Kent was launched in Deptford in 1781. She made six voyages to India, China, and South East Asia for the British East India Company (EIC), and participated as a transport in one military campaign. She was sold for breaking up in 1797.

==Career==
1st EIC voyage (1782–1785): Captain Peter Stoakes sailed from Portsmouth on 6 February 1782, bound for Madras and China. Kent was at 29 Apr Rio de Janeiro and Bombay on 6 September. She reached Madras on 19 October, and arrived at Diamond Harbour on 9 December. On 15 January 1783 she was at Kedgeree and on 21 May Ingeli. (Note: Ingeli (or Hijili, Engelee, Ingelee, or Hidgelee), was a point on the west side of the Hooghli Estuary.) Bound to China, she was at Madras on 13 September and Batavia on 19 November; she arrived at Whampoa anchorage on 20 February 1784. Homeward bound, she crossed the Second Bar on 7 April. She sailed via Java/Sumatra, reaching Great Nanka, (Note: Great Nanka, is one of the three Nanka Islands, which lie in Banka Strait, just off Banka Island (Palau Banka), which is part of the Banka Belitung Islands group.) and Mew Bay on 29 August. (Note: Mew Bay is about two miles east of Tanjung Layar.) Kent reached St Helena on 12 November and Kinsale on 7 April 1785. She arrived back at the Downs on 18 May.

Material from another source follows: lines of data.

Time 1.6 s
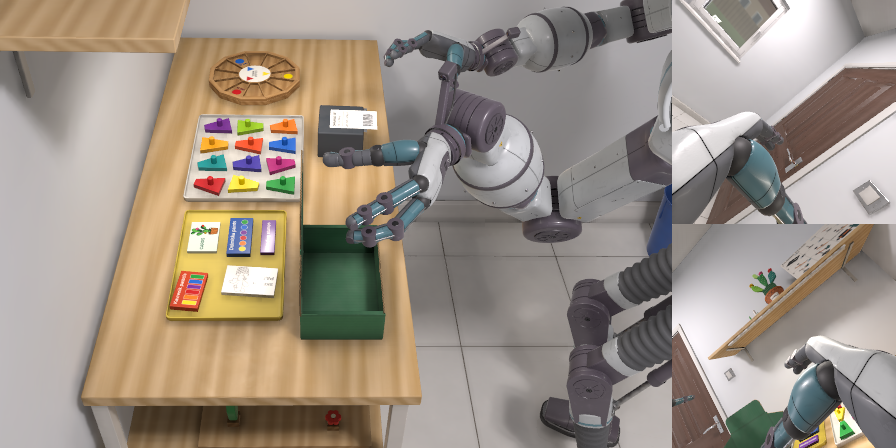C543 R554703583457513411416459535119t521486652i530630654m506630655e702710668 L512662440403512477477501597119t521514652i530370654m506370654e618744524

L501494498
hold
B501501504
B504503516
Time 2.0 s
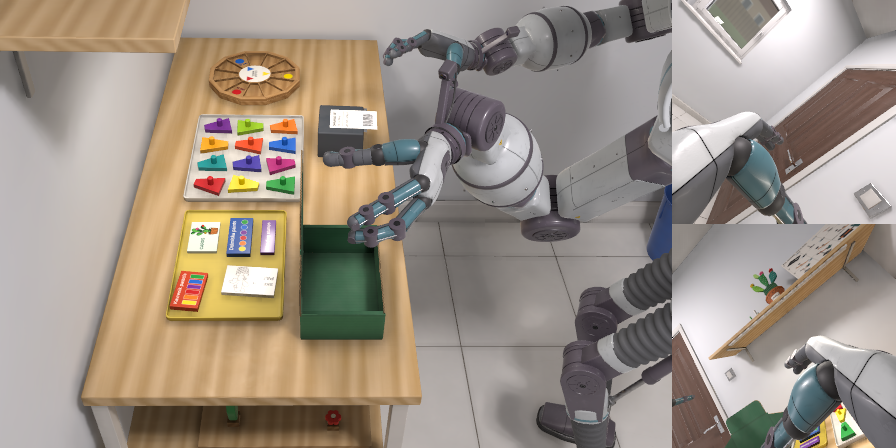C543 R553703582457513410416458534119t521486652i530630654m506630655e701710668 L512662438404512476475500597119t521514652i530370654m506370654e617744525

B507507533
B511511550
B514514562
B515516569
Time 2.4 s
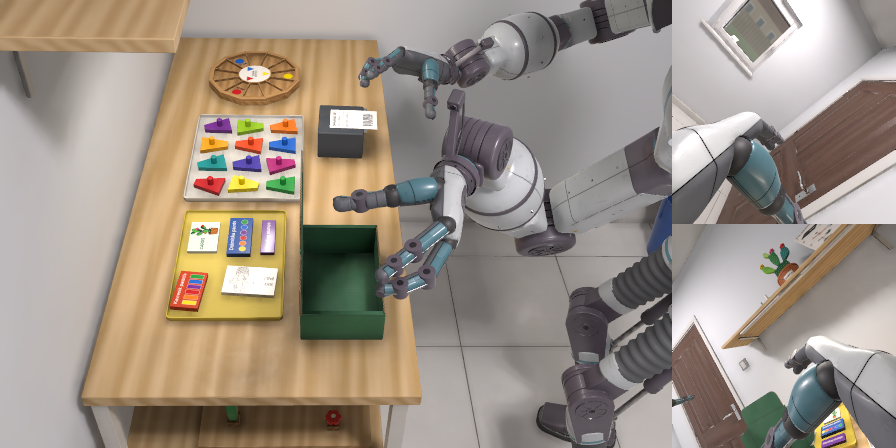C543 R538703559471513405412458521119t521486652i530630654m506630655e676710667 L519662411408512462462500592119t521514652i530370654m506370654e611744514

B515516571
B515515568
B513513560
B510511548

2nd EIC voyage (1785–1787): Captain Richard Hardinge sailed from the Downs on 17 December 1785, bound for st Helena and Bencoolen. Kent reached St Helena on 2 April 1786 and arrived at Batavia on 1 August. She was at Island on 6 September, (Note: Rat Island is a small island west of Bengkulu.) Pring on 6 December, (Note: Pring was a pepper port some 16 miles northwest of Manna Point, on the west coast of Sumatra.) and Manna Point on 16 December. (Note: Manna Point or Town, is southeast of Bengkulu, on the west coast of Sumatra; now Mana.) Homeward bound, she was at Rat Island again on 23 December, reached St Helena on 23 March 1787, and arrived on 17 June in the Downs.

3rd EIC voyage (1788–1789): Captain Hardinge sailed from the Downs on 4 April 1788, bound for Bengal. Kent arrived at Diamond Harbour on 19 July. HOmeward bound, she was at Cox's Island on 16 December, (Note: Cox's Island was a small island merged into the north end of Saugor Island at the mouth of the Hooghly.) the Cape on 24 March 1789, and st Helena on 15 April. On 6 June she arrived back at the Downs.

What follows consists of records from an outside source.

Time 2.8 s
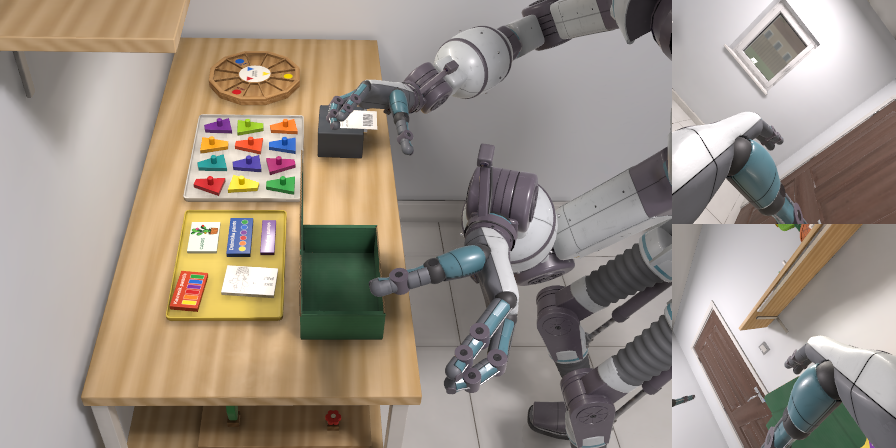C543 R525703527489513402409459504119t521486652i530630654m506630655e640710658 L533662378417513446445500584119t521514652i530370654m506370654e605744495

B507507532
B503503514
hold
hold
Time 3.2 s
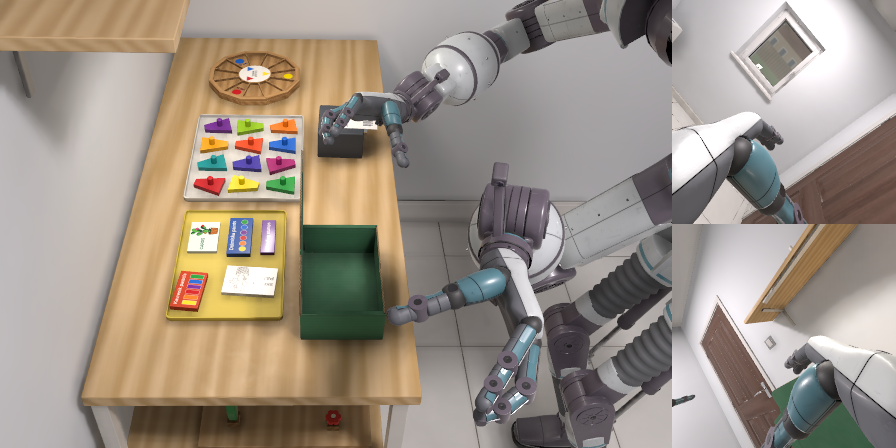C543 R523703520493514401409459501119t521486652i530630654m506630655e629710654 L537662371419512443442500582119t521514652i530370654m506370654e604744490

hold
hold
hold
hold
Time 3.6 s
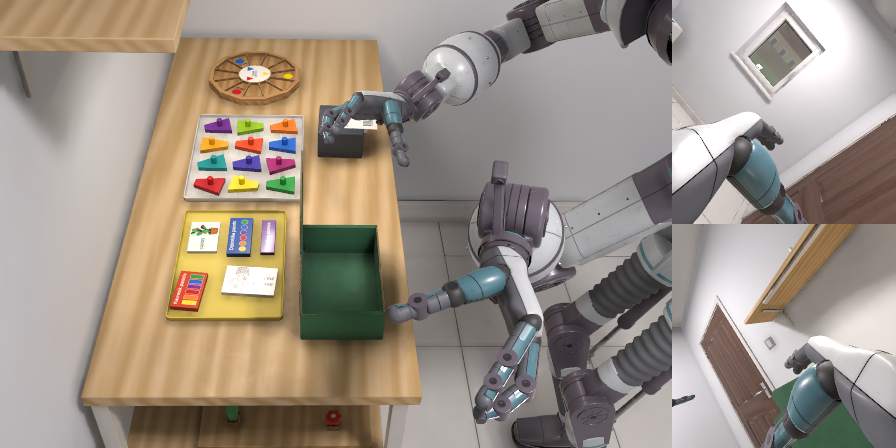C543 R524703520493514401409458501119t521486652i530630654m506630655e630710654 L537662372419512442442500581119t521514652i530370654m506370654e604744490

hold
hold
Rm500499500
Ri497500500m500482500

4th EIC voyage (1791–1792): Captain Hardinge sailed from the Downs on 27 March 1791, bound for Madras and Bengal. Kent was at False Bay on 13 June and Madras on 7 August. She arrived at Diamond Harbour on 19 August. She was at Madras again on 8 October before returning to Diamond Harbour on 15 November. Homeward bound, she was at Saugor on 4 January 1792, Madras on 20 February, and St Helena on 14 May. She arrived back at the Downs on 18 July.

5th EIC voyage (1793–1794): War with France had broken out and Captain Richard Hardinge was issued a letter of marque on 21 August 1793. He had already sailed from Portsmouth on 7 July 1793, bound for Bengal. Kent arrived at Diamond Harbour on 18 November. Homeward bound, she was at Cox's Island on 22 January 1794, St Helena on 1 May, and Galway on 20 July. she arrived back at the Downs on 27 August.

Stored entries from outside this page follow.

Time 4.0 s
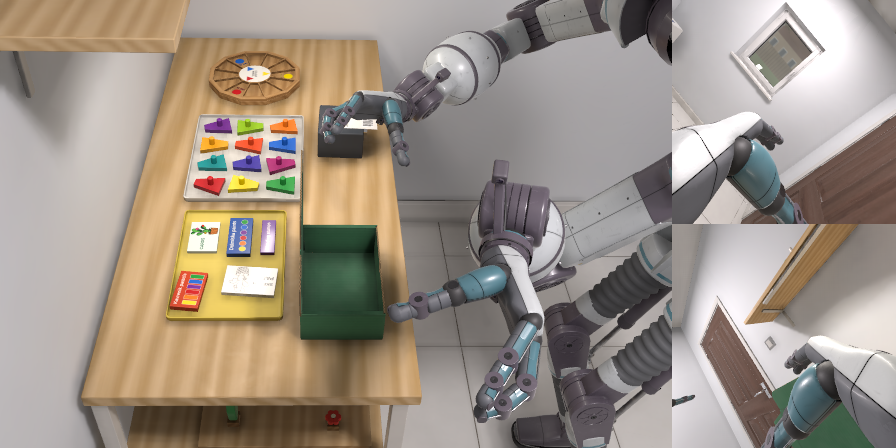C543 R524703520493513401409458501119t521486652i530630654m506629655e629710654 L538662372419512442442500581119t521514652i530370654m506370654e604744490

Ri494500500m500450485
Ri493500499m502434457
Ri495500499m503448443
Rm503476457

6th EIC voyage (1795–1797): Captain George Saltwell acquired a letter of marque on 4 March 1795. He sailed from Portsmouth on 24 May 1795, bound for China. On her way to China Kent participated in the British Invasion of the Cape Colony.

To transport troops the British government used East Indiamen of the EIC that were going on to India and China. The transports rendezvoused at San Salvador in early July, with Kent arriving on 6 July.

The fleet arrived at Simons Bay on 3 September. Kent was at the Cape on 30 October. After they had landed their troops, the East Indiamen continued on their voyages to India and China. Kent reached Balambangan on 12 December and arrived at Whampoa on 6 March 1796. Homeward bound, she crossed the Second Bar on 21 June, reached St Helena on 20 November, and arrived in the Downs on 8 February 1797.

==Fate==
In 1797 Kent was sold for breaking up.